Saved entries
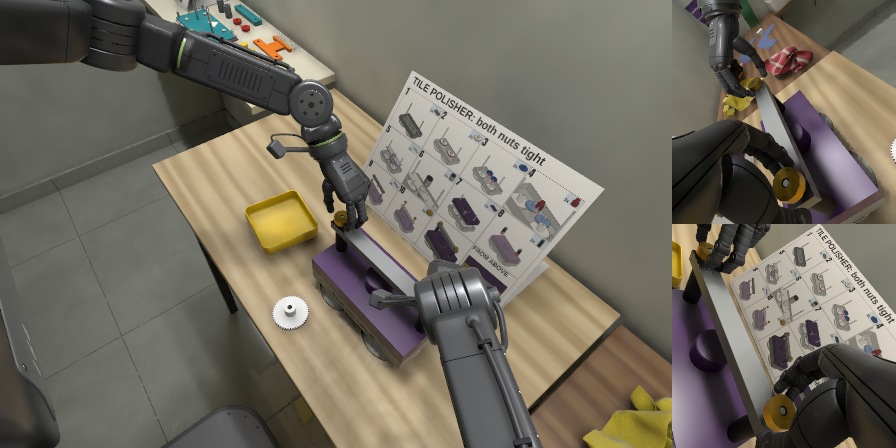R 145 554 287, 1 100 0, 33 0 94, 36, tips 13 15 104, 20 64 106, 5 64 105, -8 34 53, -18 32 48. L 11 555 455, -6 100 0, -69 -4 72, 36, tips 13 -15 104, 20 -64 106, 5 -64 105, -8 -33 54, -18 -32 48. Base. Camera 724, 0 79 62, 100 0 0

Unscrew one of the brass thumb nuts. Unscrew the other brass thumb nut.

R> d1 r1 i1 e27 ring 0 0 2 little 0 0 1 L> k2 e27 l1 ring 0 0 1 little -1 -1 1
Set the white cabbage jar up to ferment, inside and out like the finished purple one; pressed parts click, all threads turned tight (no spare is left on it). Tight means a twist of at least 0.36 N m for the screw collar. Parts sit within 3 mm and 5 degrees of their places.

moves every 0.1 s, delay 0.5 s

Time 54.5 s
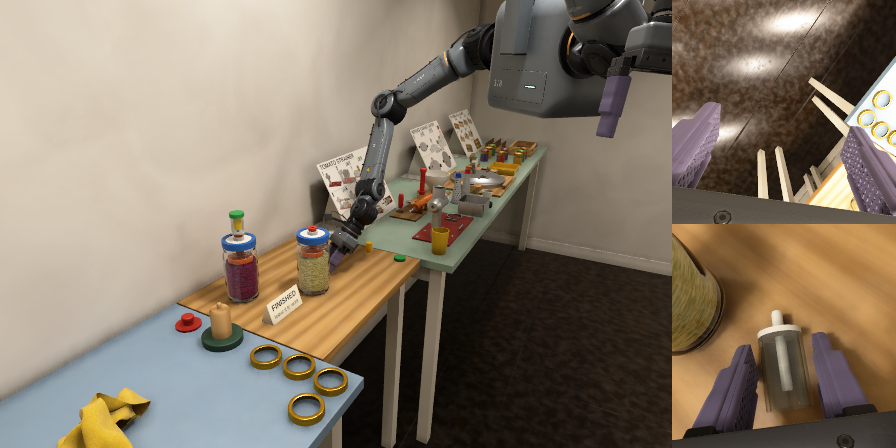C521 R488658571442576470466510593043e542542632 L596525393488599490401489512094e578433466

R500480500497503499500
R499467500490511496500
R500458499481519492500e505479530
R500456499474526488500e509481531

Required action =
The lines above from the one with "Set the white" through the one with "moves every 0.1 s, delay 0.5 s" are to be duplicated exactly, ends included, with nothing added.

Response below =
Set the white cabbage jar up to ferment, inside and out like the finished purple one; pressed parts click, all threads turned tight (no spare is left on it). Tight means a twist of at least 0.36 N m for the screw collar. Parts sit within 3 mm and 5 degrees of their places.

moves every 0.1 s, delay 0.5 s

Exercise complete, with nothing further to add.